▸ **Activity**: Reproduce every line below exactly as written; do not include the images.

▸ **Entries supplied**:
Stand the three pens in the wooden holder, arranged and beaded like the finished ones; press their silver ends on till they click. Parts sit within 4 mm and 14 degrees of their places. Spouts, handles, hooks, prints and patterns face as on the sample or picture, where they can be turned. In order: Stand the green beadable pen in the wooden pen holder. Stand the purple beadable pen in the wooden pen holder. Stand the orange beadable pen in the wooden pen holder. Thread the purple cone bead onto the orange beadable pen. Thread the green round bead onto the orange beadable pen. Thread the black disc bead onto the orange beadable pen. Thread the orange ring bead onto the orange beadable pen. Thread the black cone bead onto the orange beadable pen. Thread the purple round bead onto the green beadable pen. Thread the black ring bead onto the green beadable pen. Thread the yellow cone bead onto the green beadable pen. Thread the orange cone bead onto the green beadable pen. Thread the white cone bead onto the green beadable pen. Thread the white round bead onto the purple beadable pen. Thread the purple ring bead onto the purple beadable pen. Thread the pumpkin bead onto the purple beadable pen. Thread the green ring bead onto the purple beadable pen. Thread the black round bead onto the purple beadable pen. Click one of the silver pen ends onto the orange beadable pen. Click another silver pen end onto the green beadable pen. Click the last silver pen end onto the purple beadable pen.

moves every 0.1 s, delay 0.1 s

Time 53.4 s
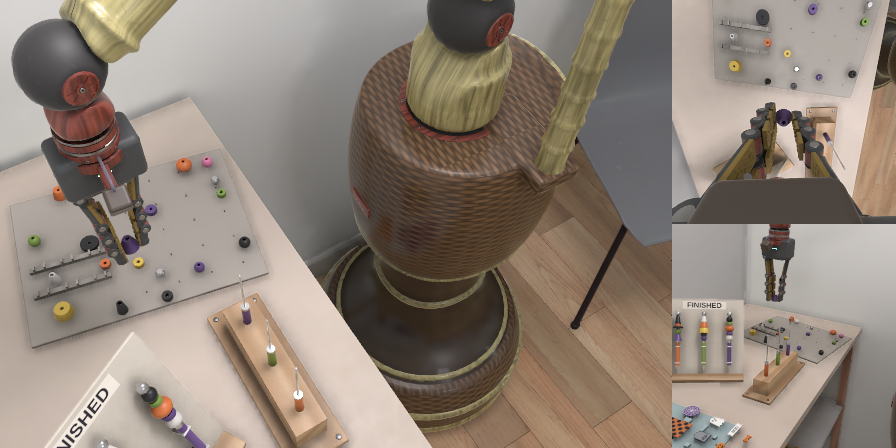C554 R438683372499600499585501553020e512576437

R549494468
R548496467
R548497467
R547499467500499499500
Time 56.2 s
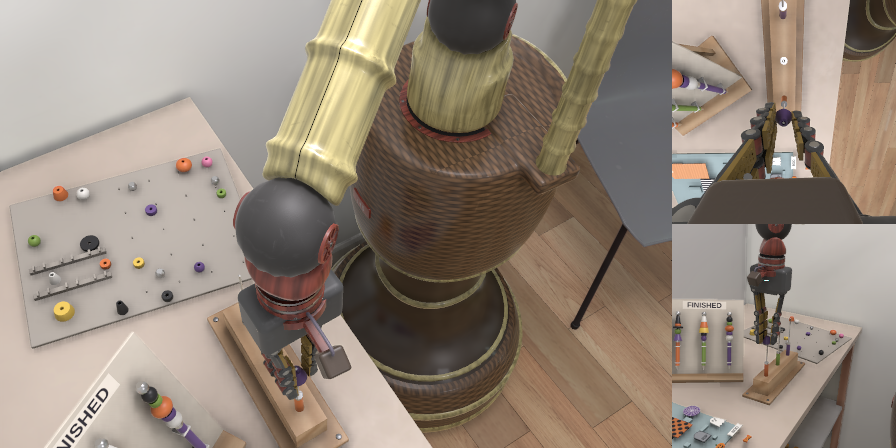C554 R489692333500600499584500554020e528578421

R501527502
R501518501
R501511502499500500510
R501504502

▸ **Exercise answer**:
Stand the three pens in the wooden holder, arranged and beaded like the finished ones; press their silver ends on till they click. Parts sit within 4 mm and 14 degrees of their places. Spouts, handles, hooks, prints and patterns face as on the sample or picture, where they can be turned. In order: Stand the green beadable pen in the wooden pen holder. Stand the purple beadable pen in the wooden pen holder. Stand the orange beadable pen in the wooden pen holder. Thread the purple cone bead onto the orange beadable pen. Thread the green round bead onto the orange beadable pen. Thread the black disc bead onto the orange beadable pen. Thread the orange ring bead onto the orange beadable pen. Thread the black cone bead onto the orange beadable pen. Thread the purple round bead onto the green beadable pen. Thread the black ring bead onto the green beadable pen. Thread the yellow cone bead onto the green beadable pen. Thread the orange cone bead onto the green beadable pen. Thread the white cone bead onto the green beadable pen. Thread the white round bead onto the purple beadable pen. Thread the purple ring bead onto the purple beadable pen. Thread the pumpkin bead onto the purple beadable pen. Thread the green ring bead onto the purple beadable pen. Thread the black round bead onto the purple beadable pen. Click one of the silver pen ends onto the orange beadable pen. Click another silver pen end onto the green beadable pen. Click the last silver pen end onto the purple beadable pen.

moves every 0.1 s, delay 0.1 s

Time 53.4 s
C554 R438683372499600499585501553020e512576437

R549494468
R548496467
R548497467
R547499467500499499500
Time 56.2 s
C554 R489692333500600499584500554020e528578421

R501527502
R501518501
R501511502499500500510
R501504502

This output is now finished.